Understanding insurance coverage for mental health / behavioral health services can be challenging. Benefits can vary significantly from company to company and among different policies within the same company. Some policies (HMO’s) limit which therapists a patient may see (and have those services covered). Other policies (PPO’s, POS’s, etc.) may allow more flexibility in whom the patient may see (and have those services covered), but the patient may be required to assume more financial responsibility to see clinicians considered out-of-network. Patients utilizing these benefits may be required to pay a higher deductible before services will be paid and the co-pay (the amount the patient is responsible for at each visit) may also be higher.
HRA (Health Reimbursement Arrangement) and HSA (Health Savings Account) plans are also popular healthcare plans. HRA plans are employer-funded medical reimbursement plans in which the employer annually sets a specific amount of pre-tax dollars for health care expenses for employees. The primary requirements for an HRA are — the plan must be funded solely by the employer, not by salary reduction, and the plan may provide benefits for substantiated medical expenses only.
HSA’s are similar to personal savings account. The money deposited in not taxed and can be invested in such instruments as stocks, bonds or mutual funds. The employee, not the employer or insurance company own or control the money in the account. The money placed in this account can only be used for health care expenses and to be eligible, the HSA must have a ‘high deductible’ or ‘catastrophic coverage’ insurance plan.
Additionally, most behavioral health policies have a limit on the number of visits or a dollar maximum that will be covered each year. In addition to the traditional behavioral health benefits, some employers offer EAP benefits in which a limited number of visits (generally three to five) are provided without the patient being required to pay a co-pay.
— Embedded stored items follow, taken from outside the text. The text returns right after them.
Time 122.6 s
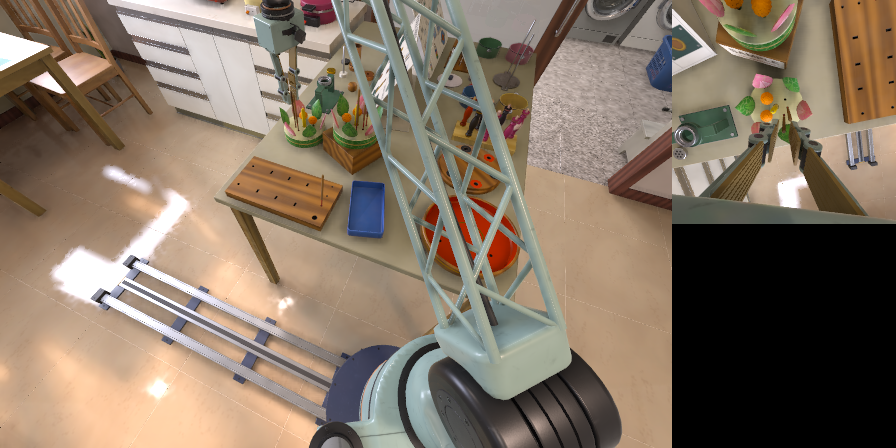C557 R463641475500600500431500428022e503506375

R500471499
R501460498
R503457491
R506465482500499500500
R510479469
It is also very difficult (impossible?) to keep up with all of the insurance company mergers and although nearly every insurance company provides behavioral health benefits, it is not uncommon for these benefits to be managed by a different company than a patient’s medical benefits. As a result, our therapists may actually be considered providers for insurance companies in which initially they did not appear to be credentialed. To further add to the confusion, if a therapist is not considered an ‘in-network’ provider, a therapist may be able to provide services through a patient’s ‘out-of-network’ benefits.
Because understanding insurance benefits is so confusing, we gladly verify benefits before setting an initial appointment. It is important to note that we make every effort to accurately determine a patient’s insurance benefits. We also submit a patient’s insurance claims and perform reasonable follow-up with the insurance company. However, on occasion the benefit information provided us by an insurance company may differ from a patient’s actual coverage. Actual coverage can only be determined upon receipt of the insurance reimbursement and the patient remains financially responsible for all charges.
Because each of our therapists is in independent practice at The Psychology and Counseling Group because many insurance companies credential therapists individually, not every therapist affiliated with The Psychology and Counseling Group is considered a provider for every insurance company.
Follows is a list of some of the insurance companies some of our therapists are providers for: AETNA, BLUE CROSS / BLUE SHIELD, CIGNA HEALTHCARE, HEALTH CHOICE (ORHS), MEDICARE, UNITED HEALTHCARE, VALUEOPTIONS, TRICARE, ETC. Some of our therapists are also providers for Employee Assistance Programs (EAP’s) including AETNA, BLUE CROSS/BLUE SHIELD, JET BLUE, NEMOURS, UNITED, VALUE OPTIONS, etc.